Les corapporteurs proposent de conserver le calendrier fixé pour la date d'entrée en application des obligations pour modèles d'IA à haut risque, tout comme le Conseil (EUROPE 13822/13), mais suppriment la notion de « stricte » nécessité pour la possibilité laissée à d'autres modèles d'IA que ceux à haut risque d'utiliser des catégories spéciales de données personnelles pour détecter les biais.
Ce point particulier a fait l'objet de débats, la première mouture du rapport ayant amendé cette possibilité pour qu'elle soit appliquée « à titre exceptionnel » uniquement.
Par ailleurs, tout comme le Conseil de l'UE (EUROPE 13825/5), les corapporteurs ajoutent un sous-paragraphe à l'article 5, destiné à interdire « la mise sur le marché, la mise en service ou l'utilisation d'un système d'IA qui modifie, manipule ou génère artificiellement des images ou des vidéos réalistes afin de représenter des activités sexuellement explicites ou les parties intimes d'une personne physique identifiable sans le consentement de cette personne ».

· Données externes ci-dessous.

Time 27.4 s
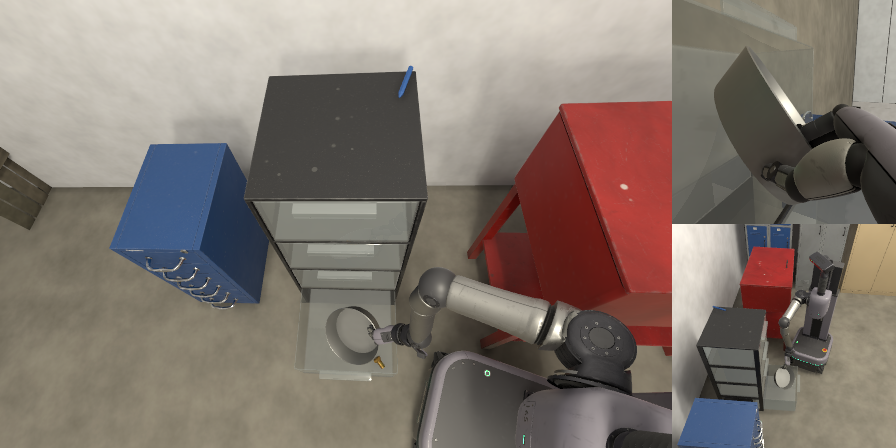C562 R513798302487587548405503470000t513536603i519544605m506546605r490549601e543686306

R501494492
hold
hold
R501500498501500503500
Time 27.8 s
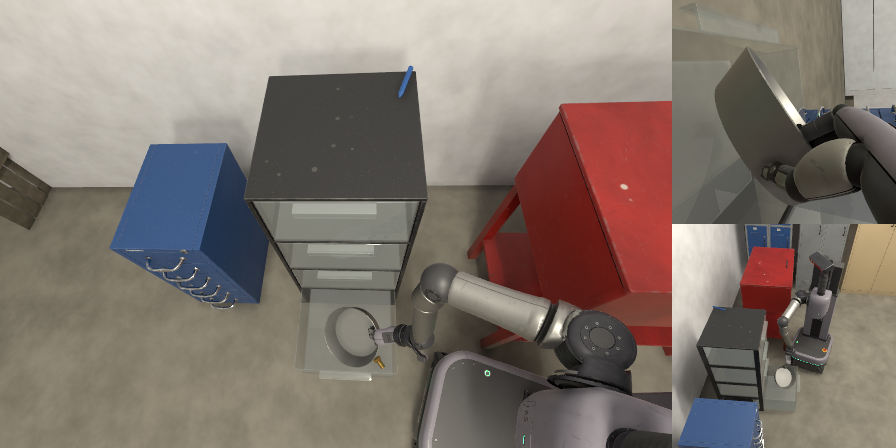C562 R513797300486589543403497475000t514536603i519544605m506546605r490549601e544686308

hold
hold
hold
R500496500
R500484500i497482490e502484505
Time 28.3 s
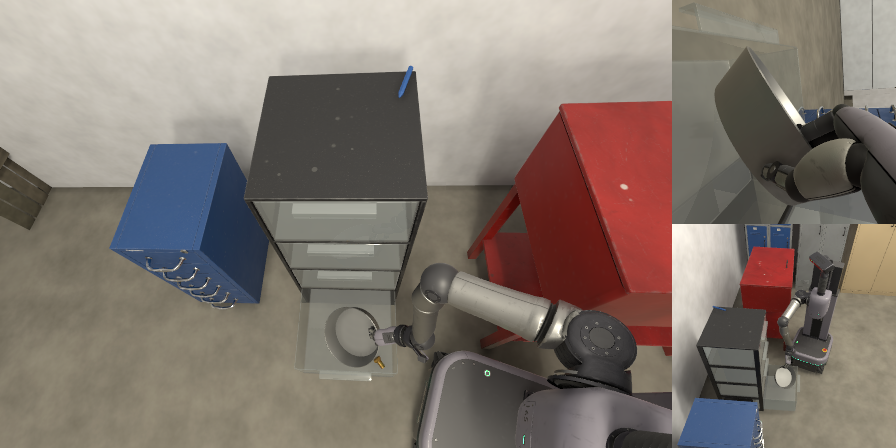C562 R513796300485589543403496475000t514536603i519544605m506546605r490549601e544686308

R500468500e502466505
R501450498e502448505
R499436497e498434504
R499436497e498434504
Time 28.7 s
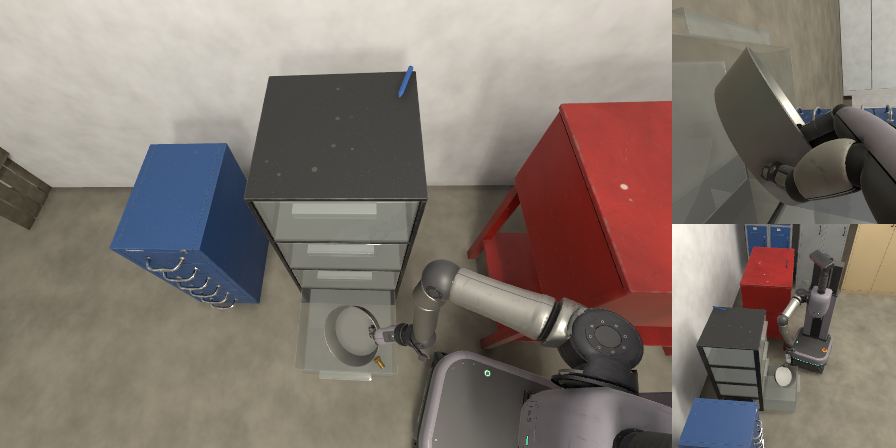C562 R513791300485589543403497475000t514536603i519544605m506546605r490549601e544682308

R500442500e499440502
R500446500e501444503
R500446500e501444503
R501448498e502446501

Cette interdiction ne s'appliquerait pas aux systèmes qui auraient mis en place des « mesures de sécurité efficaces pour empêcher la création de telles représentations », précisent les amendements.
Enfin, ils proposent d’aménager les annexes, notamment la section A et B de l'annexe I, pour que les législations sectorielles priment sur le règlement sur l’IA, et, en théorie, réduisent les risques d'un chevauchement législatif.
Une dernière réunion technique est prévue le 13 mars, pour finaliser les points en suspens. Le texte doit être voté en commission le 18 mars. (Isalia Stieffatre)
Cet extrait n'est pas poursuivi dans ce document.